The Test Data Management methodology lays a foundation for identifying and generating appropriate datasets for software application testing. Test Data Management (TDM) is critical for Quality Assurance teams to ensure high data quality and expected application performance in production environments. The better a test environment reflects a production environment, the more confident you can be in every release. Test data can either be generated, or obfuscated from the source system. This article walks through common considerations in a test data management implementation.
- Test Data Shape and Size
As any good tester knows, a four hundred test case test plan is not always better than a fifty case test plan. Each test case brings a cost and a diminishing benefit. The same is true of datasets. A five million row data set might not bring more testing value than ten thousand rows.
It is important to identify your testing goals and curate your dataset to meet those goals. Think critically about what characteristics of production data are important to your testing.
If you do not need a data element for your testing, the cost of properly obfuscating it may not be worth it. Some data elements may not be included at all in testing due to legal restrictions or data use agreements. Why take the risk if there is no benefit to your testing? Take what you need and no more. Bonus: it helps save space in your testing environments.

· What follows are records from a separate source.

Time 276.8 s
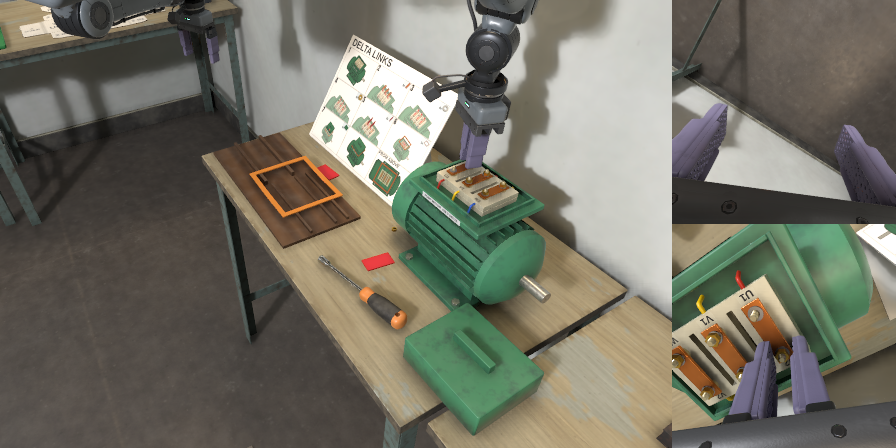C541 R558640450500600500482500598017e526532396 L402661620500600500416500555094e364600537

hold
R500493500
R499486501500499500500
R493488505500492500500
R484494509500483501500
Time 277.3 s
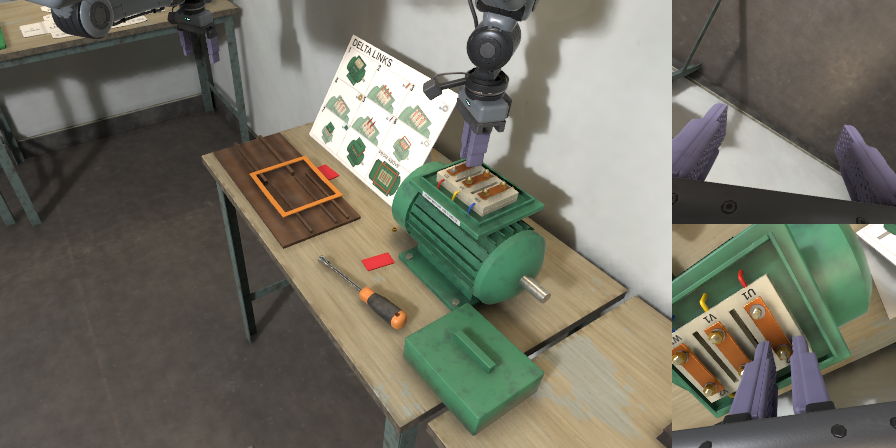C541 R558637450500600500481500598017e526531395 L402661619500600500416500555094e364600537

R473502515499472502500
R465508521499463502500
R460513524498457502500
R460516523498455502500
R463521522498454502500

On the other hand, if you are testing performance, the bigger the dataset, the better the results. Testers should determine the correct shape and size of their dataset to achieve their testing goals.
2. Test Data Sources
As you develop your testing strategy, it is important to define your test data source(s). Test data can be obfuscated from the production environment or generated by an outside tool. It is important to identify your testing goals and curate your dataset to meet your needs. As a part of this process, review design assumptions. It would be disheartening to spend time crafting a dataset that does not meet the requirements of your project. Measure twice, cut once.

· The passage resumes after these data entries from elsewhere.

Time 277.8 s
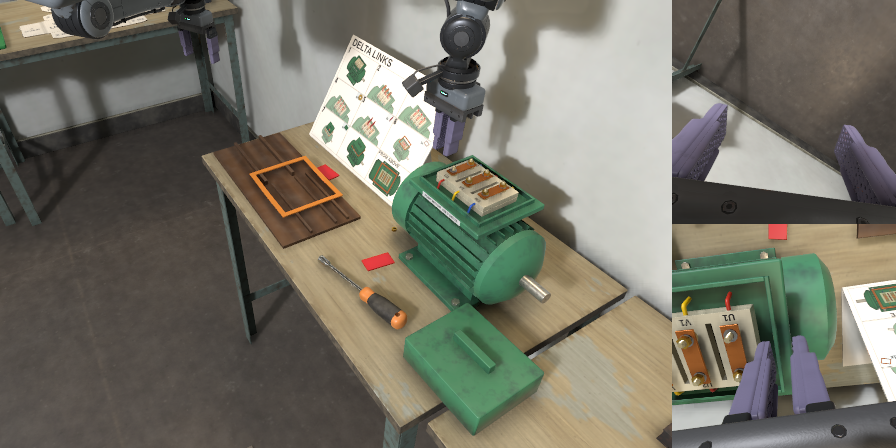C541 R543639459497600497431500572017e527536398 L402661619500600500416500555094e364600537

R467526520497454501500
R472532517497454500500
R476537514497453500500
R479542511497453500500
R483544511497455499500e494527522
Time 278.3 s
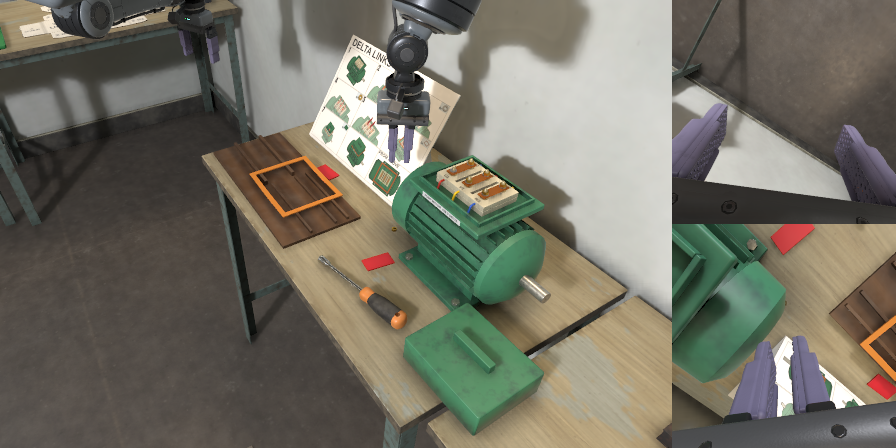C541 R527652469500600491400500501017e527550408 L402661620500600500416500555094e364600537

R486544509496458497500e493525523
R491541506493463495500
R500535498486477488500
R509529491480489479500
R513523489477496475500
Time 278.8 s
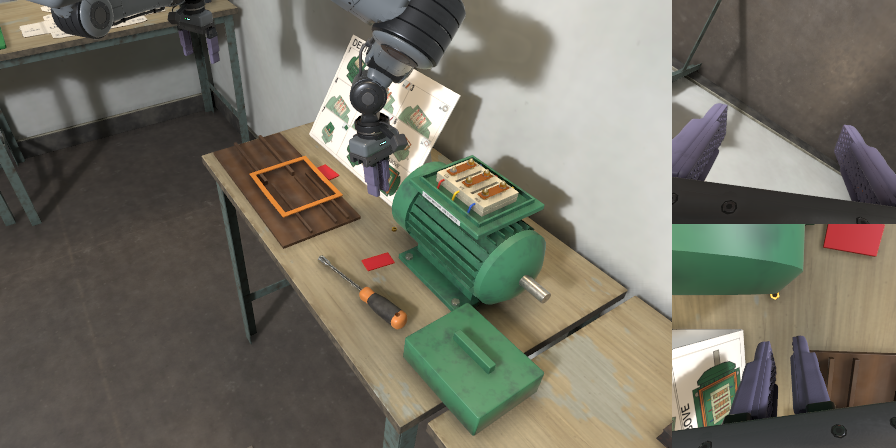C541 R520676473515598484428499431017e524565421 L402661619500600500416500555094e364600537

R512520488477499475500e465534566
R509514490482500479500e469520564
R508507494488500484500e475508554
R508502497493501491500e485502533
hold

Let’s look at two different testing examples.
If you are testing data element validations, knowing what values exist in production is crucial to a successful test plan. It is appropriate to pull obfuscated data from the production system to meet this testing goal.

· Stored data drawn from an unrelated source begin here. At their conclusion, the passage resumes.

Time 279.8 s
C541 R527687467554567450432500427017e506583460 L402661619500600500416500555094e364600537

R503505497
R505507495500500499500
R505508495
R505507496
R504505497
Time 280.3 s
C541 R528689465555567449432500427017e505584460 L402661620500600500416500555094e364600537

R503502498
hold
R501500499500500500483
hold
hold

However, if your production environment is a tenth the size you expect it to be in six months, duplicating or generating data that reflects the production data would be more meaningful to meet performance testing needs.
Consider leveraging tools (like Informatica Test Data Management) to generate test data, with options like random, goal-oriented, and pathwise to speed up the process.
3. Obfuscation and Data masking
Certain types of data must be kept in compliance with applicable regulations. Testers can achieve this through Data Masking, the process of creating a “structurally similar but inauthentic version of an organization's data that can be used for purposes such as software testing and user training. The purpose is to protect the actual data while having a functional substitute for occasions when the real data is not required.” (Source: TechTarget.com) Data masking is most commonly performed on the following types of data:
- Personally Identifiable Information (PII)
- Social Security numbers
- Credit Card numbers
4. Data Integrity of your Test Data
As part of the testing process, test data may need to be altered. It is important to back up the initial data set and version copies as you test. That way there is always a source of truth and testers don’t need to go back to the well of production data when they need a new version of the test data set.
The testing needs of your organization will influence your Test Data Management process. Don’t worry about boiling the ocean. Focus on common, recurring test data needs and design a repeatable process around those needs. These considerations will help you understand your organization’s recurring test data needs.